Ваньку тешил этот героизм, и он старался даже наврать на себя, прикрасить свои подвиги для пущего эффекта, но если десятая доля из его рассказов верна, то и тогда этому юноше единственное исправление – петля! И как мог выработаться в порядочной купеческой семье такой нравственный урод, как дошёл он до этого падения и цинизма? Этот вопрос меня больше всего интересовал, и я старался наводить его на воспоминания детства…
Отец до него, как и до других детей, не касался, они почти его не видели; суровый мрачный старик был грозой дома, перед которыми трепетали жена и дети. Конечно, отца обманывали, от него всё скрывали, и мать, не чаявшая души в Ванечке, первая лгала и изворачивалась, чтобы избавить сынка от родительского гнева. С десяти лет Ванечка начал делать непозволительные шалости, а в четырнадцать его встречали уже в кафе-шантане, в трактирах, на тройках и в обществе девиц. Его отдали в коммерческое училище, но, просидев два года в классе, он был исключен; отец взял его в лавку и Ваня получил возможность добывать деньги уже без содействия маменьки – он таскал из выручки, посылал приказчика закладывать и продавать товар. И когда лавку запирали, отправлялся кутить.

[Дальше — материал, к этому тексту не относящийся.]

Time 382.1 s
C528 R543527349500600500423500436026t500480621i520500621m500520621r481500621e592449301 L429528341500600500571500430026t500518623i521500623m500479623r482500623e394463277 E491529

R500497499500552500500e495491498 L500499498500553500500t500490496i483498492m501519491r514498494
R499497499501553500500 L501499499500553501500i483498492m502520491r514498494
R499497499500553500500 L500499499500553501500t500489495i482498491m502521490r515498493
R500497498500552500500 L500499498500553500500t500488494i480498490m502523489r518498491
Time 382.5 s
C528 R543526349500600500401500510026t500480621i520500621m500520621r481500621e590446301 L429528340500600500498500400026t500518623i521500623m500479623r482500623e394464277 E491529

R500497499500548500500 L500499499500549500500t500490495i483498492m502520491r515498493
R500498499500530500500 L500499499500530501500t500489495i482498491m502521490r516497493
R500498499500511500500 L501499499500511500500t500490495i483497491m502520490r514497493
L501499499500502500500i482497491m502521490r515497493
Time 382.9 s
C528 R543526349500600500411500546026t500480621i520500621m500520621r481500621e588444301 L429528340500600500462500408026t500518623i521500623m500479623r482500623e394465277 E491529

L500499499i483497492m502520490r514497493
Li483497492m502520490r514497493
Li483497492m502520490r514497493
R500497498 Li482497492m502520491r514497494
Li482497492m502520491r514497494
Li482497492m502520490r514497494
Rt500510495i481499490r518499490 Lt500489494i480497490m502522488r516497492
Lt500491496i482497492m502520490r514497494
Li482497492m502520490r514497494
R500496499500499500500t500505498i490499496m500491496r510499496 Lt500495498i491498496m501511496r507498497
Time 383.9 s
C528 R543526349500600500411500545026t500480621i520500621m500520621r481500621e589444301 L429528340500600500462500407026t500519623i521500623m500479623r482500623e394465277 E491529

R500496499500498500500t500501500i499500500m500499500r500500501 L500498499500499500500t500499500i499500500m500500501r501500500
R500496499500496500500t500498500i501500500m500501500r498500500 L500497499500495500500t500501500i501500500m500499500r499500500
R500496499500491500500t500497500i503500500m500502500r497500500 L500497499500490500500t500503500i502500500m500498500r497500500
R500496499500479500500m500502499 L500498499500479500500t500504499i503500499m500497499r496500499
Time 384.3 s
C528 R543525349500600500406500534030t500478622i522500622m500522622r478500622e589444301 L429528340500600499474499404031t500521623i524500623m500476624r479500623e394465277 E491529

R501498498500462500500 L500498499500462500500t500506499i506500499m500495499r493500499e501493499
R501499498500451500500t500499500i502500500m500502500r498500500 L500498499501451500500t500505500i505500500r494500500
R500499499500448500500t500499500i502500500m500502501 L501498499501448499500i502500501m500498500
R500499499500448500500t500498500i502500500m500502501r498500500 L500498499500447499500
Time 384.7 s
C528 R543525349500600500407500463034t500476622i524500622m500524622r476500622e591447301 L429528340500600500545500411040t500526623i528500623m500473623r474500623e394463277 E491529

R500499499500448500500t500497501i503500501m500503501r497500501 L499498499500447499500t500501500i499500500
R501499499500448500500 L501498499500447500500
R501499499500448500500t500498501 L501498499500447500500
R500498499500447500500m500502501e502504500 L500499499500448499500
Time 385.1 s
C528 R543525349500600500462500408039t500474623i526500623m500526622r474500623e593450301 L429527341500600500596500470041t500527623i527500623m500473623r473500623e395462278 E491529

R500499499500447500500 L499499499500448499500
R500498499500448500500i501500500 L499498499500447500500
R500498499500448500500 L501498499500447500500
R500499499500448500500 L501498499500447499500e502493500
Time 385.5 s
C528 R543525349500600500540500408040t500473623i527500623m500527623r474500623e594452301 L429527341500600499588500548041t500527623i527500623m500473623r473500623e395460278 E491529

Если отец спохватывался: «где Иван?», что было очень редко, мать спешила отвечать: «Он спать ушёл, ему нездоровится, голова болит». Тем и кончалось. Пробовала она сама иногда выговаривать сыну, упрекать его, но он или лаской, или грубостью прекращал неприятный разговор. Годы шли. К девятнадцати годам Ванечка сумел сделаться таким завсегдатаем шато-кабаков, что его знали все посетители и посетительницы и он не мог одного вечера посидеть дома.
Только случай открыл всё. Отец произвел генеральную поверку магазина и недосчитался товару тысяч на двадцать. Началась расправа. Приказчики выдали сынка с головой и представили доказательства. Появились его векселя. Старик пришёл в ярость и жестоко выдрал Ваньку, после чего отправил его в монастырь. Ну всё это было уже поздно. Ванечка уже не имел силы «переродится». Напротив, расправа отца ожесточила его, уронила нравственно ещё ниже, и он пошёл по наклонной плоскости. Из монастыря он удрал без труда. Его, как беспаспортного, забрали где-то в острог, он удрал и оттуда, начав совсем бродяжную жизнь. И вот случай столкнул его со мной как раз в то время, когда он только что погрузился в омут трущобы. Если бы его сейчас извлечь оттуда, примирить его с жизнью, повлиять на него разумом, сердцем – может быть, он и был бы спасён, ведь он еще юноша полный сил, здоровья. Но если он поживёт с бродяжками несколько лет, познакомиться с этапами, острогами и тюрьмами, не трудно предсказать, что из него вырабатывается.
Пока мы пили, явился посланец, размахивая красненькой бумажкой.
– А что я сказал, – скачал Ванька, – ай да я, это ли не молодец? Пей, ребята!